Firenze – Grande caldo,  emergenza. Una diade ormai inevitabile nel nostro Paese, dove, nonostante i ripetuti allrmi di citati, cittadini e associazioni, il problema del cambiamento cimatico non passa mai alla priorità alta dell’agenda politica. Eppure, gli effetti del caldo torrido sono prevedibili, dal momento che esempi storici ce ne sono, proprio sul suolo italiano, come ricorda Coldiretti in una nota, riportando alla memoria quanto accadde nel 2003, anno nero dell’agricoltura italiana con “oltre 2 miliardi di danni alle coltivazioni e la richiesta dello stato di calamità in agricoltura nel 60% delle province italiane”.

Allarme caldo dunque in questi giorni a cavallo fra fine giugno e inizi luglio 2019, dalle città alla e campagne, dove gli agricoltori sono costretti a ricorrere all’irrigazione di soccorso per salvare le coltivazioni in sofferenza. Fra queste, ortaggi e mais, soia e pomodoro. “Con le temperature superiori ai 35 gradi anche le piante – sottolinea la Coldiretti – sono a rischio colpi di calore che compromettono la crescita dei frutti negli alberi, bruciano gli ortaggi e danneggiano i cereali.

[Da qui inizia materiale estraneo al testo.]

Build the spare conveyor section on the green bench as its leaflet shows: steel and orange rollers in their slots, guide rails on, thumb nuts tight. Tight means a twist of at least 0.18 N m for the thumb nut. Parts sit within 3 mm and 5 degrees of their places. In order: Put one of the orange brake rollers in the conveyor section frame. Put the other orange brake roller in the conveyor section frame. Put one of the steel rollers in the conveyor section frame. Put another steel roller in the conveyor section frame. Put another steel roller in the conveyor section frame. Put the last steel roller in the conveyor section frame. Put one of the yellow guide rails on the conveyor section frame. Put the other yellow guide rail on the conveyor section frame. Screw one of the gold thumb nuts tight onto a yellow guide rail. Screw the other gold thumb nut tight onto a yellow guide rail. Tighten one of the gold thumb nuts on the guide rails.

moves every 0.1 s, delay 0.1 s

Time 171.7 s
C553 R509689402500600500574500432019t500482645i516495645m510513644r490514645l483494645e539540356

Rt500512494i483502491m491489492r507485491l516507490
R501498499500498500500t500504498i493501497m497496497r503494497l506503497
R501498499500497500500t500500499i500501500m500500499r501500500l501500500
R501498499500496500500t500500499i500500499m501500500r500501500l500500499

Al momento – continua la Coldiretti – le riserve di acqua sono garantite grazie alle precipitazioni del mese di maggio che hanno in parte ripristinato le scorte dopo un inizio anno molto siccitoso come dimostrano i grandi laghi che hanno un grado di riempimento pari al 78% in quello di Como al 92%, il Maggiore e fino al 96% per il Garda. Soffrono – conclude la Coldiretti – anche gli animali ai quali va assicurato il necessario benessere con una adeguata diponibilità di acqua e una difesa dalle alte temperature con ambienti rinfrescati”.